Well, existing nuclear is one of the safer forms of energy (factually). It's also possible to design uranium fueled reactors that are impossible to meltdown, it depends on the design. We demonstrated this in the same month Chernobyl occurred. That reactor also utilized Uranium over 100 times more efficiently than existing reactors, and the waste lasted a couple hundred years (instead of hundreds of thousands).


There seems to be a lot of controversy on how long the waste lasts, hard to know what is truth, if you remember they wanted to store Nuclear waste a few years ago at Yucca Mountain in Nevada, the State and people were up in arms over that, the big concern was leakage in the future from an earthquake or natural earth movement. I can understand that, wouldn't want it stored in my back yard.
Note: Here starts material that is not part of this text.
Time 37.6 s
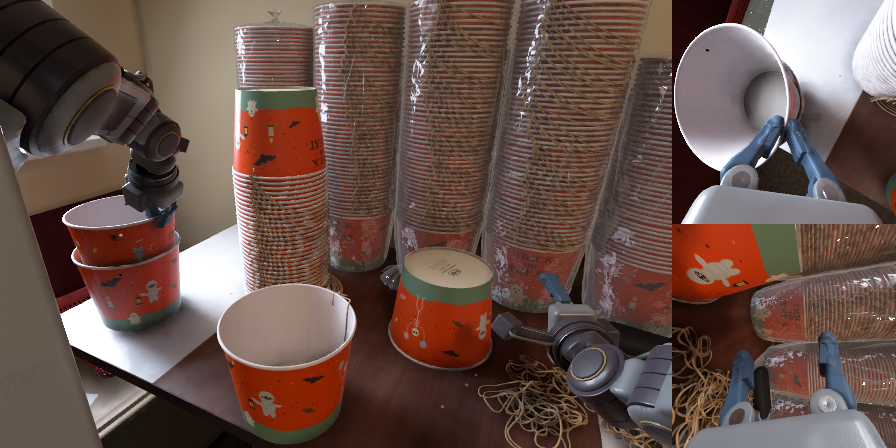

Thanks for the information and video.

Generally the timespan of nuclear waste is measured the time it takes for the waste to reach the radioactivity of the ore that the fuel came from originally. For existing nuclear reactors this period is over a hundred thousand years, reprocessing decreases that hugely, and a breeder reactor (using thorium or uranium) combined with reprocessing gets that down to around 500 years. The spent nuclear fuel from existing reactors can also be used as the fuel for some breeders (or burners). The waste from the reactor in the video (which is impossible to melt down) lasts around 500 years.